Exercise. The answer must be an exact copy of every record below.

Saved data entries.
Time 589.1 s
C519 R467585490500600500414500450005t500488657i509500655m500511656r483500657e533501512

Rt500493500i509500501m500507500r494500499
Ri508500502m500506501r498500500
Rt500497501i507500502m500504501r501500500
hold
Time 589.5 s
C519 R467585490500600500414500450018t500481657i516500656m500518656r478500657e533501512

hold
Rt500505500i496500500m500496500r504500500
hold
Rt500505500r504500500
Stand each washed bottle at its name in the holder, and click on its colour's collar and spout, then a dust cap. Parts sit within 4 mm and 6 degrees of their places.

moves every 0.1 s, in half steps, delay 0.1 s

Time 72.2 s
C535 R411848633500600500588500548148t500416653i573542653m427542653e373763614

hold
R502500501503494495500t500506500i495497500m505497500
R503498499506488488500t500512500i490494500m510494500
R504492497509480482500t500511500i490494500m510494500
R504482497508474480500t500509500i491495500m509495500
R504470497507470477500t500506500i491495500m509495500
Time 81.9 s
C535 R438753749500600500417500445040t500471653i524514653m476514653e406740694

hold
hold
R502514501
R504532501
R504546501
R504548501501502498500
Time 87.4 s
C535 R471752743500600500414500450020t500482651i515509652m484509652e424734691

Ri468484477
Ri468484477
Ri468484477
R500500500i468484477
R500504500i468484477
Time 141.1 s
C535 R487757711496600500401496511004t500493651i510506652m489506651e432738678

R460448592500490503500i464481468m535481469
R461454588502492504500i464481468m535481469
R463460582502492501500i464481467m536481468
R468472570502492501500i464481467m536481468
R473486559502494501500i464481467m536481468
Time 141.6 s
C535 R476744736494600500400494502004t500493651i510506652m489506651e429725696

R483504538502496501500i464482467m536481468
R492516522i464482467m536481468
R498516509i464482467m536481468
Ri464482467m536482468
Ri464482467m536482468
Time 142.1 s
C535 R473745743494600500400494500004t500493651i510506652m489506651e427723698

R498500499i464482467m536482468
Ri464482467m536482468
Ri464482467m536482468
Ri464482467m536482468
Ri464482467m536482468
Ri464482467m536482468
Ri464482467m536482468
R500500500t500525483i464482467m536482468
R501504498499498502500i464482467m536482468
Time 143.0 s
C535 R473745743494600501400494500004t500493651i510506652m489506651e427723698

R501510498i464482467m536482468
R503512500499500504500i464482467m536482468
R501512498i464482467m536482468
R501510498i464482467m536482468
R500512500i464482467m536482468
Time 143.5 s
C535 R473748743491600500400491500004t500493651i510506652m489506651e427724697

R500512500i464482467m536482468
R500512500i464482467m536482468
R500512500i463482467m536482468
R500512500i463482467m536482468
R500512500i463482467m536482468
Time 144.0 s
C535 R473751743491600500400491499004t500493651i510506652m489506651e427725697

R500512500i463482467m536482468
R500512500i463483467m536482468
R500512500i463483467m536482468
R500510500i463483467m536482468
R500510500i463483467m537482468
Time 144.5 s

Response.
Time 589.1 s
C519 R467585490500600500414500450005t500488657i509500655m500511656r483500657e533501512

Rt500493500i509500501m500507500r494500499
Ri508500502m500506501r498500500
Rt500497501i507500502m500504501r501500500
hold
Time 589.5 s
C519 R467585490500600500414500450018t500481657i516500656m500518656r478500657e533501512

hold
Rt500505500i496500500m500496500r504500500
hold
Rt500505500r504500500
Stand each washed bottle at its name in the holder, and click on its colour's collar and spout, then a dust cap. Parts sit within 4 mm and 6 degrees of their places.

moves every 0.1 s, in half steps, delay 0.1 s

Time 72.2 s
C535 R411848633500600500588500548148t500416653i573542653m427542653e373763614

hold
R502500501503494495500t500506500i495497500m505497500
R503498499506488488500t500512500i490494500m510494500
R504492497509480482500t500511500i490494500m510494500
R504482497508474480500t500509500i491495500m509495500
R504470497507470477500t500506500i491495500m509495500
Time 81.9 s
C535 R438753749500600500417500445040t500471653i524514653m476514653e406740694

hold
hold
R502514501
R504532501
R504546501
R504548501501502498500
Time 87.4 s
C535 R471752743500600500414500450020t500482651i515509652m484509652e424734691

Ri468484477
Ri468484477
Ri468484477
R500500500i468484477
R500504500i468484477
Time 141.1 s
C535 R487757711496600500401496511004t500493651i510506652m489506651e432738678

R460448592500490503500i464481468m535481469
R461454588502492504500i464481468m535481469
R463460582502492501500i464481467m536481468
R468472570502492501500i464481467m536481468
R473486559502494501500i464481467m536481468
Time 141.6 s
C535 R476744736494600500400494502004t500493651i510506652m489506651e429725696

R483504538502496501500i464482467m536481468
R492516522i464482467m536481468
R498516509i464482467m536481468
Ri464482467m536482468
Ri464482467m536482468
Time 142.1 s
C535 R473745743494600500400494500004t500493651i510506652m489506651e427723698

R498500499i464482467m536482468
Ri464482467m536482468
Ri464482467m536482468
Ri464482467m536482468
Ri464482467m536482468
Ri464482467m536482468
Ri464482467m536482468
R500500500t500525483i464482467m536482468
R501504498499498502500i464482467m536482468
Time 143.0 s
C535 R473745743494600501400494500004t500493651i510506652m489506651e427723698

R501510498i464482467m536482468
R503512500499500504500i464482467m536482468
R501512498i464482467m536482468
R501510498i464482467m536482468
R500512500i464482467m536482468
Time 143.5 s
C535 R473748743491600500400491500004t500493651i510506652m489506651e427724697

R500512500i464482467m536482468
R500512500i464482467m536482468
R500512500i463482467m536482468
R500512500i463482467m536482468
R500512500i463482467m536482468
Time 144.0 s
C535 R473751743491600500400491499004t500493651i510506652m489506651e427725697

R500512500i463482467m536482468
R500512500i463483467m536482468
R500512500i463483467m536482468
R500510500i463483467m536482468
R500510500i463483467m537482468
Time 144.5 s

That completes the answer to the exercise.